The other location factor is getting deep. To a bottom-bouncing bait fisherman, the Salmon is the River of No Refund. “If you’re not losing tackle,” says Carter, “you’re not doing it right.” Remember, these fish are not feeding. You’re not getting them to key on a predominant food source because they’re hungry. When anadromous fish are on the spawn, they don’t feed. Ed Link reports that in all the steelhead he’s cleaned, “they hardly ever have anything in them.” The steelhead in the Salmon will travel 900 miles--one way. And, unlike other salmon species, steelhead don’t die after spawning, they can return to the sea. These fish are exhausted. They are looking for the deepest, slowest holding water they can find. Therefore, learning to read the water is crucial. McKean gives this advice for reading the water: “If the surface looks like crumpled saran wrap, fish it!”

Add to the lack of feeding response, cold water. These fish aren’t looking for any reasons to move from their lies. Once you find them, you have to hit them on the nose. Most of the time, you are annoying them into a strike. Most anglers agree that often steelhead strikes are the fish’s efforts to move an intruder out of their territory. McKean feels that along with reading the water, learning the difference between your bait’s consistent contact with the river bed and the subtle strike of the steelhead is critical. The amount of weight used and the way you are rigged all affect your ability to get your bait to the fish. Unfortunately, reading the water and detecting the strike are not skills you can just pick-up in an afternoon. It takes time and persistence.

Ed Link’s advice is first, stay warm. Waterproof boots and Carhart coveralls. Second, location. The locals know where the fish are. Finally, patience. Fish an area thoroughly before you move on.

All steelhead anglers agree, persistence has no substitute. Terry Leuzinger, owner of Terry’s Sport Shop in Challis, is a four season steelheader and has taken persistence to a new level. During the winter months while fishing the ice ledges on the Salmon, Terry will locate a fish or hole, scrape a mark on the ice with his boot and then works a jig twenty times over the fish, literally knocking them on the nose. Rubber-tail smallmouth-style jigs are better than deer hair or marabou because they don’t ice up as easily. If he gets no response, he moves five feet either side of his mark and starts again. Consistent persistence.

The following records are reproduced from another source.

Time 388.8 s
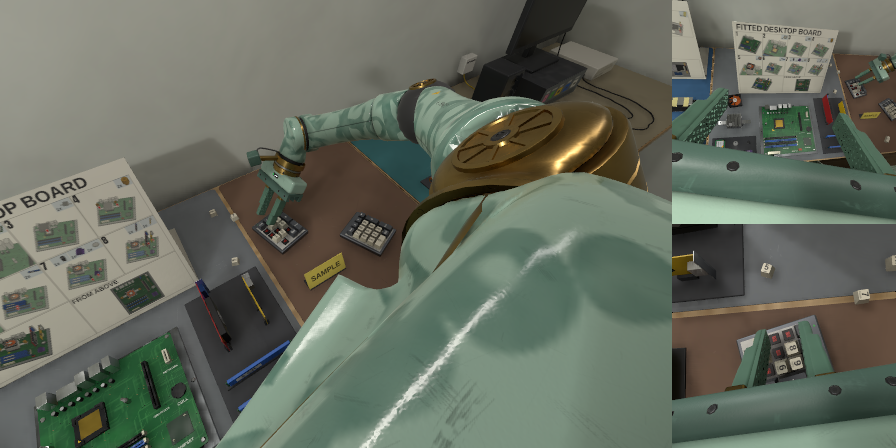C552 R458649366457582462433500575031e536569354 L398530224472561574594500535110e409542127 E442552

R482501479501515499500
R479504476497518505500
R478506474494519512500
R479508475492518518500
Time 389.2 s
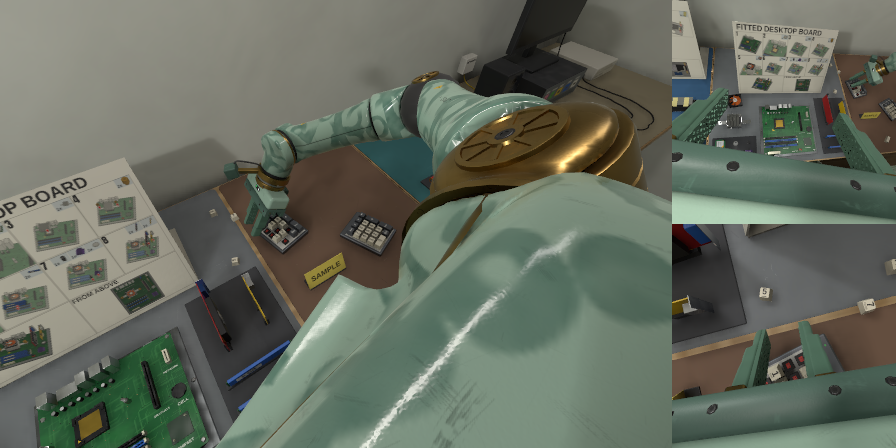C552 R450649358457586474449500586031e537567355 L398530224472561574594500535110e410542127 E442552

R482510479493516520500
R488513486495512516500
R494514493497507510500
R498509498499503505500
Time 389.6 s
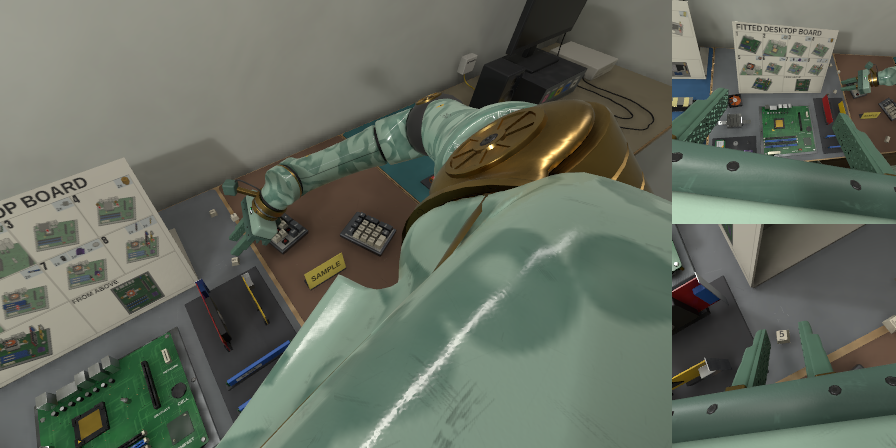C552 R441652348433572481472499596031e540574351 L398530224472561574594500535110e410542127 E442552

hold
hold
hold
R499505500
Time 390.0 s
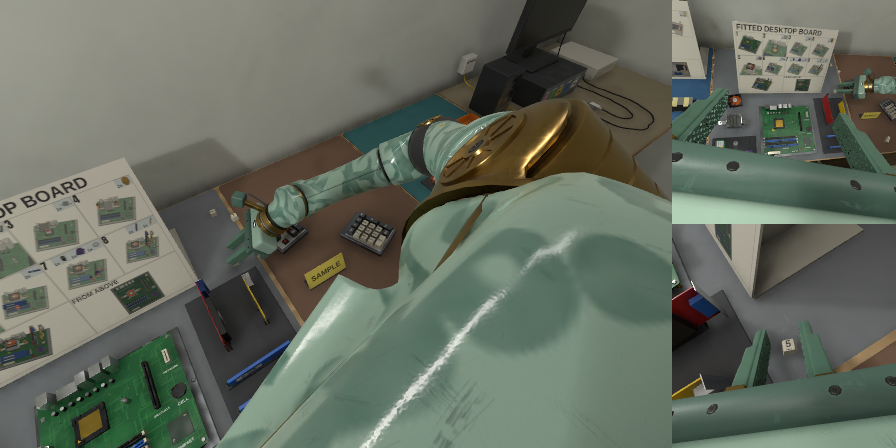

More traditional approaches include heavy gear. Level-wind bait casting reels loaded with 12-14 lb mono. Carter prefers Trilene fluorescent green XL and an AbuGarcia Ambassadeurr 5500-C3, level wind bait caster. Rods should be medium to fast action and 8 1/2 to 9 feet in length. Carter’s favorite is an 8 1/2 foot, GLoomis GL2. Open faced spinning combinations can also be used. Just remember, if you’re going to err, do it on the heavy side. You don’t need a lot of line. 150-200 yards is plenty. After two or three runs they’ll be ready for the net unless they get into the main current. But, make sure your drag is set correctly. Don’t let them take off with everything on that first run. These fish have traveled a long, long way. It is a rare fish indeed that takes you to the bare spool. As for fight, it varies with each fish.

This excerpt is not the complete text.